For best protection of the servers operating inside the DMZ, administrators should set the SNMP trap
destinations to the loop back address and enable the SNMP pass-through in iLO 2 so that SNMP
traps are routed onto the iLO management network. While this SNMP pass-through option does not
enable all management functions, it allows for passing status, inventory, and fault information to HP
Systems Insight Manager or another SNMP-capable management application. This option has the
benefit of being very secure because the host operating system does not recognize the Lights-Out
product as a NIC.
Asset Management
With HP Systems Insight Manager installed on the secondary management network, system
administrators can collect system asset information from a ProLiant server on that management
network through the iLO 2 pass-through. As a second option, administrators can browse to the System
Management Homepage (https://servername:2381/) and manually view the asset information.

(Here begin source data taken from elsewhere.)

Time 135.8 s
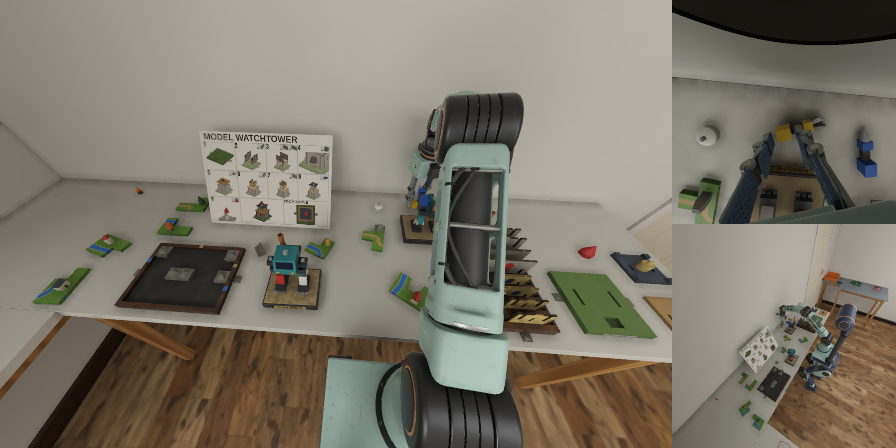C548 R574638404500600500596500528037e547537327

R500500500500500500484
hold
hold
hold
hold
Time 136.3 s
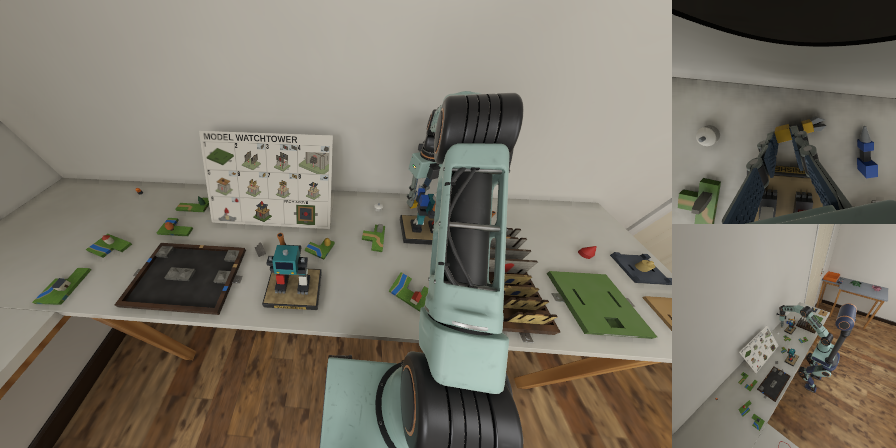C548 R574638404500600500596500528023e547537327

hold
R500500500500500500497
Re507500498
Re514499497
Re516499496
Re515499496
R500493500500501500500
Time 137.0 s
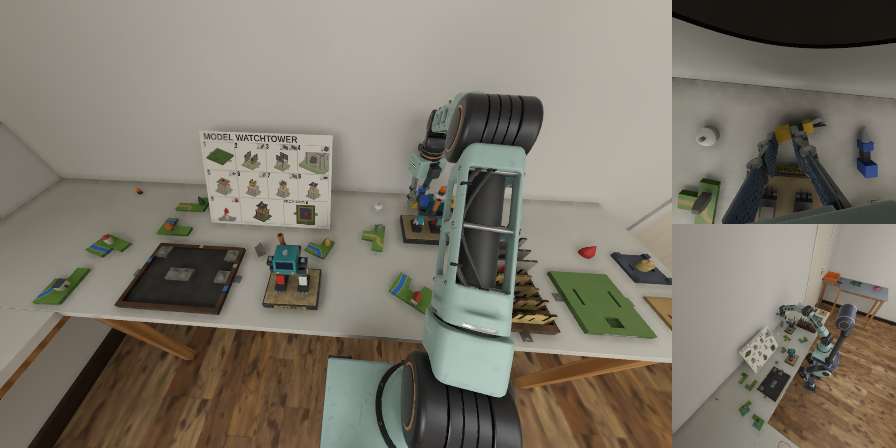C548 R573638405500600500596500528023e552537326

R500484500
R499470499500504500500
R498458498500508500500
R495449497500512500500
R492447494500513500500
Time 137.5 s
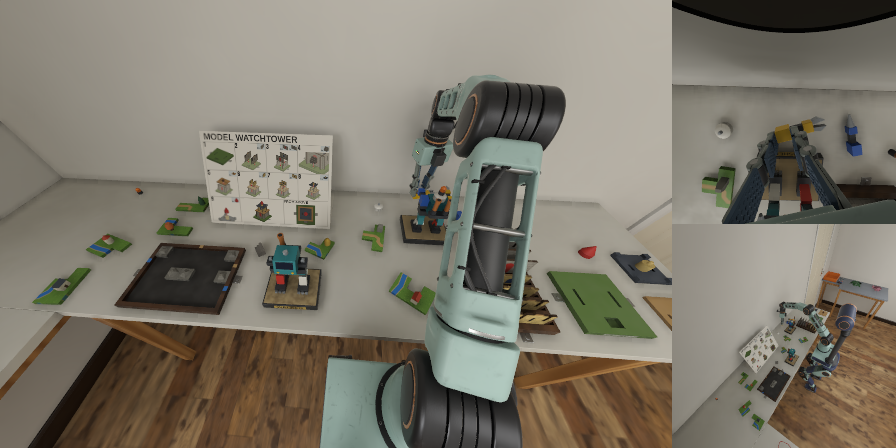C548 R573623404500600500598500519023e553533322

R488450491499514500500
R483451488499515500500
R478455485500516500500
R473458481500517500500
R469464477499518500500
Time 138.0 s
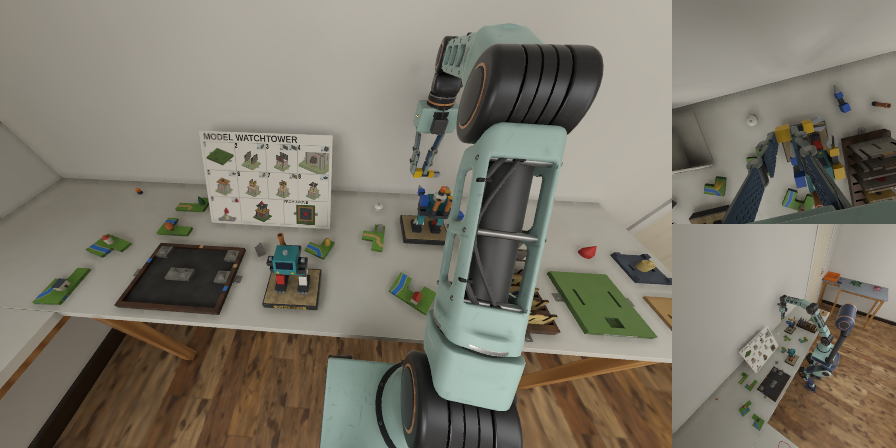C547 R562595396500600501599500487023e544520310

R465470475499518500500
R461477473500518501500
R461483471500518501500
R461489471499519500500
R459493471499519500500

The Appendix to this paper describes the procedure for configuring a separate management network.
When using SNMP management protocols, SNMP should be configured to accept packets only from
the IP addresses used on the management network, or SNMP should be bound to the secondary
network interface (if the operating system allows this.) The HP Insight Management Agents should be
configured to allow access only from IP addresses on the management network. HP Systems Insight
Manager should be configured to discover the systems on the secondary network. WMI and WBEM
can be disabled on the primary network by configuring a firewall on the system to disable each of the
protocols on the primary NIC.
Fault Management
SNMP traps can be forwarded through the Lights-Out interface on ProLiant servers. This allows full
fault management data to flow into HP Systems Insight Manager or another management product
(such as HP OpenView Network Node Manager).

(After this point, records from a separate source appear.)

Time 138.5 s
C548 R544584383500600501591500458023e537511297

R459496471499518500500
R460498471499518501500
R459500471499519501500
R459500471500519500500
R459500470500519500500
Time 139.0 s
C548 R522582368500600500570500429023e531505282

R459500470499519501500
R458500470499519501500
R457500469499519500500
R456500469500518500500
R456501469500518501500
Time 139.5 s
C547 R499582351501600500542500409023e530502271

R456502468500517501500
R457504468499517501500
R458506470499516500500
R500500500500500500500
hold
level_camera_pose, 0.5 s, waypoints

The Insight Agents for Microsoft Windows also create Windows Event Log entries. A management
tool such as HP OpenView Operations or Microsoft Operations Manager operating in the same
environment can then collect the log entries and send them back to a centralized server. The Insight
Agents for Linux also create entries in the syslog. Administrators can write a script to look for these
entries and take appropriate action.
Case 3: managing through a firewall using a single
network
In other computing environments, a firewall commonly separates the central management server
(CMS) and the managed server. In such an environment (Figure 3), two networks are given different
levels of trust. For example, the managed server may be in a DMZ, while the CMS resides in a more
trusted portion of the intranet. The firewall is used to control traffic between these two networks. The
firewall permits the exchange of only specific types of traffic between specific systems.